今回の研究は、美術館や読書、音楽、創作活動が、単なる贅沢や娯楽ではなく、健康的な老化と関係する可能性を示しました。

特に重要なのは、芸術・文化活動の頻度だけでなく、多様性も老化指標と関連していた点です。

たまに一つの活動をするだけでなく、読書をしたり、音楽を聴いたり、美術館に出かけたり、自分で何かを作ったりすることが、体のさまざまな面に刺激を与えているのかもしれません。

かつてカナダでは、医師が患者に美術館訪問を「処方」する取り組みが話題になりました。

それは少し変わった試みに見えますが、今回の研究を見ると、芸術を健康行動として考える発想は、決して突飛ではないようです。
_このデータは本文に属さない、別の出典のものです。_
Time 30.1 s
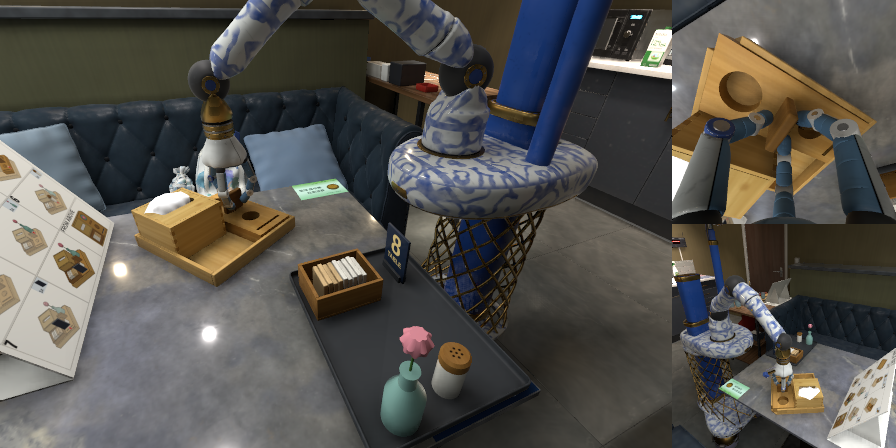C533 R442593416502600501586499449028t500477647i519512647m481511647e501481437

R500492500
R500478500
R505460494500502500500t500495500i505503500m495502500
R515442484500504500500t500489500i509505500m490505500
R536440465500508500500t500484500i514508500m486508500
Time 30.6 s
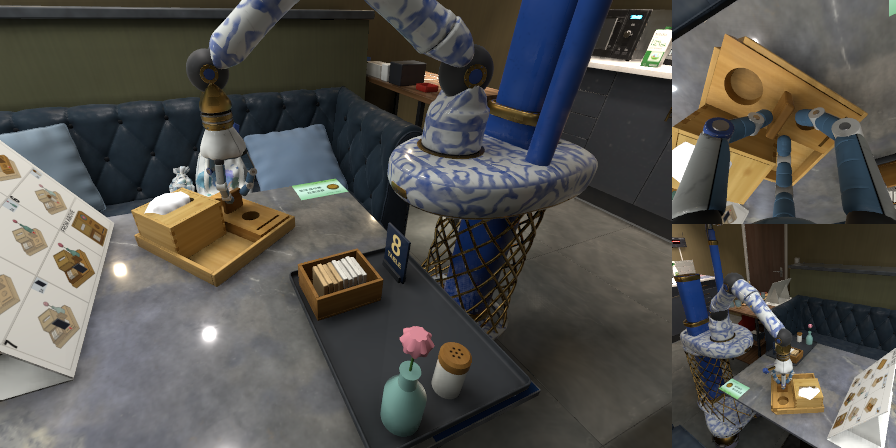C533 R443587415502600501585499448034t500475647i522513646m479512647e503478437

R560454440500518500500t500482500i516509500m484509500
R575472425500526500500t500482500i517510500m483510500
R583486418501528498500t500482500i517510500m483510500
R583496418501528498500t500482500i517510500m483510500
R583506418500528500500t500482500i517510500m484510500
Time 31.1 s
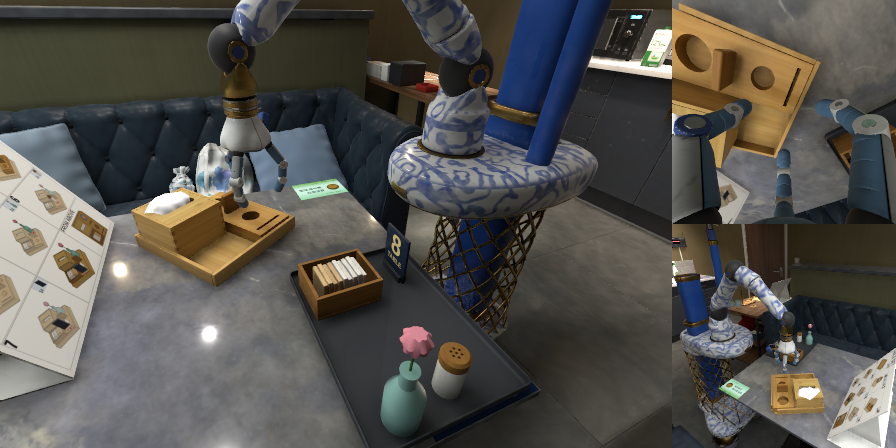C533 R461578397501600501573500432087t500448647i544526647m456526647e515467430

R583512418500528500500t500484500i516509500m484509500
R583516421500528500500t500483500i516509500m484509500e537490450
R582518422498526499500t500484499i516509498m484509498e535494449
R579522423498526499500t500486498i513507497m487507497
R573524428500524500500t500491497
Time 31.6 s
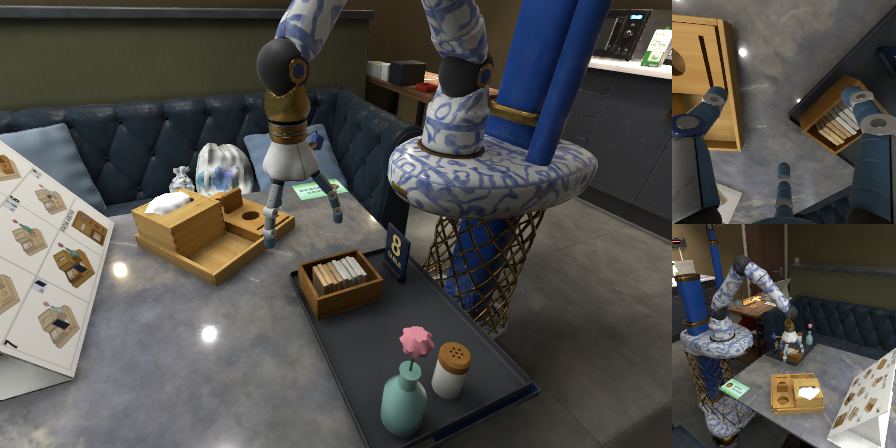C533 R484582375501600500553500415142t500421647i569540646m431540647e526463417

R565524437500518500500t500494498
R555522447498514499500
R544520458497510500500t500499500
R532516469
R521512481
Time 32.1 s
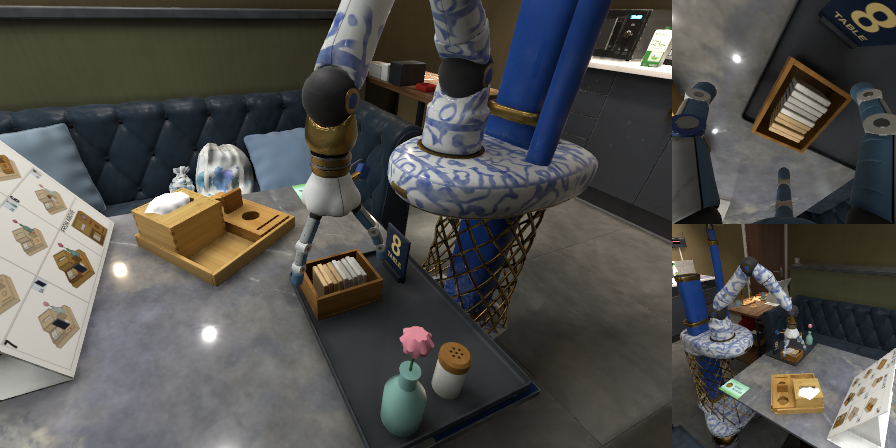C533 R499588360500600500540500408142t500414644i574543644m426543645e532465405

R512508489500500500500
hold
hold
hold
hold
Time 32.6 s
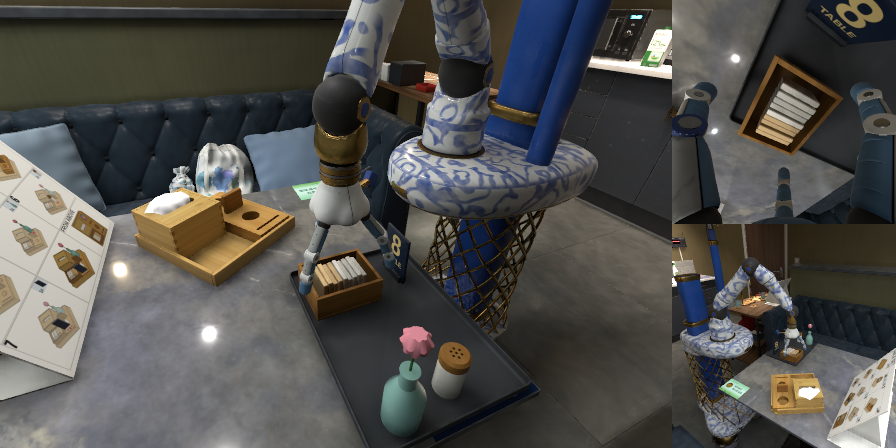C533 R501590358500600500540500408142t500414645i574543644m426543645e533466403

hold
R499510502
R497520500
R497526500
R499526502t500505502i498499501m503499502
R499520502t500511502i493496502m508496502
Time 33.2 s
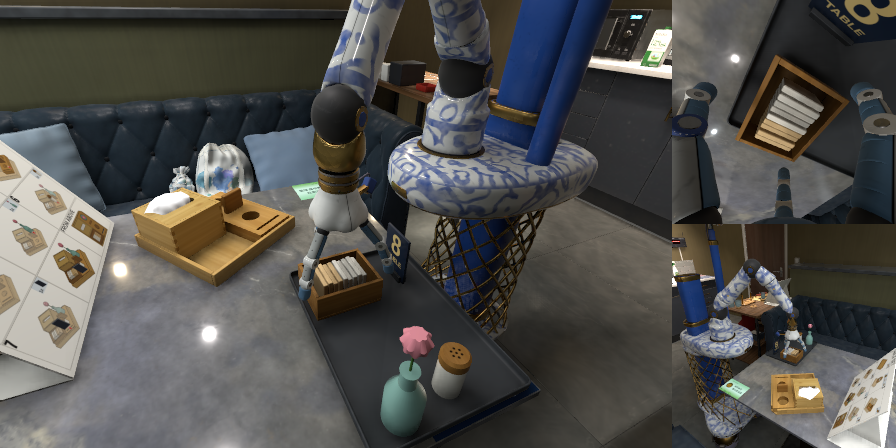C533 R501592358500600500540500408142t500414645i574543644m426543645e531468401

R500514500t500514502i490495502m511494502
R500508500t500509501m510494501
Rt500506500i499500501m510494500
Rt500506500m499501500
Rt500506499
もちろん、運動や睡眠、食事の代わりに芸術だけをすればよいわけではありません。

しかし、美術館を歩き、作品の前で考え、心を動かされる時間は、老化に向かう体に対して、静かなブレーキのように働いている可能性があります。

年齢を重ねることは避けられません。

けれども、どのように年を重ねるかは、日々の過ごし方で少し変えられるのかもしれません。

美術館で過ごす1時間は、心を豊かにするだけでなく、体の中の時計にも小さな影響を与えている可能性があるのです。